Aujourd’hui, la droite redouble d’efforts pour affaiblir encore un deuxième pilier déjà mauvais au regard du système AVS (répartition). Au lieu d’une retraite sûre, chacun-e sera tributaire, encore plus qu’aujourd’hui, des risques sur les marchés boursiers. Les capitaux de prévoyance (886 milliards de francs en 2017) sont un marché juteux pour les banques, les assurances et les intermédiaires financiers. La droite qui les représente a voulu augmenter encore la capitalisation, à rebours du bon sens à une époque où les rendements financiers sont faibles.
Bref retour sur la contre-réforme fédérale de 2010.
En pleine crise des subprimes, le Parlement fédéral a adopté la contre-réforme de la Loi sur la prévoyance professionnelle (LPP) qui limite drastiquement la possibilité pour les caisses de retraites des collectivités publiques de fonctionner selon le système de l’AVS (répartition), en les obligeant à se capitaliser à 80% sur 40 ans. La proposition initiale du conseiller national Serge Beck (PLR) – une capitalisation à 100% sur 10 ans – aurait contraint les collectivités publiques à verser près de 50 milliards de francs, les ruinant au passage.
Cette contre-réforme, adoptée en 2010, n’a dès lors cessé de déployer ses effets. Berne et Genève, notamment, ont dû passer deux fois à la caisse. C’est dans ce contexte que s’ancre la bataille sur la Caisse de pension du personnel de l’Etat de Fribourg (CPPEF).
À Genève, les agent-e-s du service public ont fait alliance avec les locataires. La loi, acceptée en votation populaire en mai 2019, permettra de sauvegarder les rentes en créant du logement. L’apport de capitalisation imposé par le droit fédéral se fera notamment par la cession de terrains disponibles à la construction. Le système de primauté des prestations a pu être maintenu.

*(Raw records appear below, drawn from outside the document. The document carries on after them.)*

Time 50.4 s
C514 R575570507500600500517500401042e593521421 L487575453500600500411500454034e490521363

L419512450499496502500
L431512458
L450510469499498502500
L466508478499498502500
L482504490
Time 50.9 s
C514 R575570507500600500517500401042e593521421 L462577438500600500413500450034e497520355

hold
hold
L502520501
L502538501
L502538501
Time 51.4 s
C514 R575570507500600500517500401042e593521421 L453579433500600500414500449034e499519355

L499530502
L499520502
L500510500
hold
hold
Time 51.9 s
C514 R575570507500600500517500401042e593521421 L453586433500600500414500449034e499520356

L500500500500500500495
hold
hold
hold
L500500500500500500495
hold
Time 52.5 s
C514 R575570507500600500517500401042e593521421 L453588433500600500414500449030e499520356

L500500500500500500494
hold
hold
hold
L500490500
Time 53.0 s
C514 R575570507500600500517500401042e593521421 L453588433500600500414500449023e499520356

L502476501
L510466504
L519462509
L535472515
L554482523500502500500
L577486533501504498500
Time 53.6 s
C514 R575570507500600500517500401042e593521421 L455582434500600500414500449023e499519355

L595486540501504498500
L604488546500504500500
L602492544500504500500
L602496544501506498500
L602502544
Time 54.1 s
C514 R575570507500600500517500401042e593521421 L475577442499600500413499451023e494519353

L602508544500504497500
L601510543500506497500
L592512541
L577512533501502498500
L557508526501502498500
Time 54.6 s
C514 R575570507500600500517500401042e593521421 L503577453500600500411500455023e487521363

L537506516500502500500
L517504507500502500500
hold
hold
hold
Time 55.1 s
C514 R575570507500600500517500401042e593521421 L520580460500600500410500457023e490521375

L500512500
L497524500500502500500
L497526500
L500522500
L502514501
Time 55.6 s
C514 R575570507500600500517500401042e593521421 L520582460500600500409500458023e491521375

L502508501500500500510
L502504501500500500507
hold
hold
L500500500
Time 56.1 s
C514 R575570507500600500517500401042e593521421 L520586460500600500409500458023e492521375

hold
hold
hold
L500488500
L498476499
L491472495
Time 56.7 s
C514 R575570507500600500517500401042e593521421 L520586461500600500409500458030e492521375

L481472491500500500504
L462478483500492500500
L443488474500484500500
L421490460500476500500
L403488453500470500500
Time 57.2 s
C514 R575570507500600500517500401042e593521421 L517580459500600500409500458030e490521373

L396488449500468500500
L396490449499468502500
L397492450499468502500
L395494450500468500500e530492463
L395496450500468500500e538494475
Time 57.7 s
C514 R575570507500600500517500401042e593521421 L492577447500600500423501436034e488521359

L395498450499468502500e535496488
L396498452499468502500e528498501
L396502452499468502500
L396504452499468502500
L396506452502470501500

Sur le fondement de cette expérience, voici quelques pistes de réflexions pour les salarié-e-s du secteur public fribourgeois.
Avec un taux technique à 3,25%, un apport d’actifs et/ou une augmentation du financement de la CPPEF semble nécessaire.
Cette recapitalisation n’exige cependant pas un passage du régime de primauté des prestations à celui des cotisations, qui transfère les risques des marchés financiers sur les seul-e-s assuré-e-s. Conséquence: l’objectif de rente, calculé en pourcentage du salaire assuré, tomberait. La rente dépendrait ainsi de l’évolution de l’effectif des assuré-e-s, mais surtout de la conjoncture économique et des rendements de la fortune de la caisse. Les risques sont donc élevés. M. Godel l’a confirmé en septembre dans une interview à la RTS : « Le succès de la réforme dépendra aussi du rendement des marchés financiers ».
Le passage au régime de la primauté des prestations peut entraîner des pertes de retraites élevées pour les assuré-e-s. Pour limiter la casse, les collectivités publiques confrontées à ce problème ont prévu des compensations. La manière dont celles-ci sont calculées est décisive. Si la compensation se fait par le versement d’un apport sur les comptes individuels des assuré-e-s, le montant de cette compensation doit prendre en compte l’éventualité que la caisse ne puisse verser que des intérêts faibles ou inexistants (ce qui est arrivé dans le privé). Or la compensation prévue par le Conseil d’Etat fribourgeois pour limiter les pertes de retraites à 9,5% est calculée sur une projection d’intérêts futurs de 2,5% crédités sur les comptes individuels. Il est pourtant quasi-certain que les assuré-e-s ne pourront pas bénéficier d’un tel intérêt, car le taux minimum LPP est de 1% ! Les pertes seront donc nettement plus élevées que celles annoncées.
Il apparaît donc indispensable que les bases de calcul du Conseil d’Etat soient vérifiées par les assuré-e-s, avec le soutien d’un-e expert-e en prévoyance professionnelle.
En outre, toute rémunération des comptes individuels inférieure au taux minimum LPP doit être comptée comme une contribution d’assainissement des assuré-e-s, sur le modèle de la loi cantonale bernoise.
La « solution genevoise » consistant à céder des terrains pour construire du logement est une piste de réflexion intéressante à Fribourg, ce canton disposant de parcelles bien situées (par exemple, la caserne de la Poya).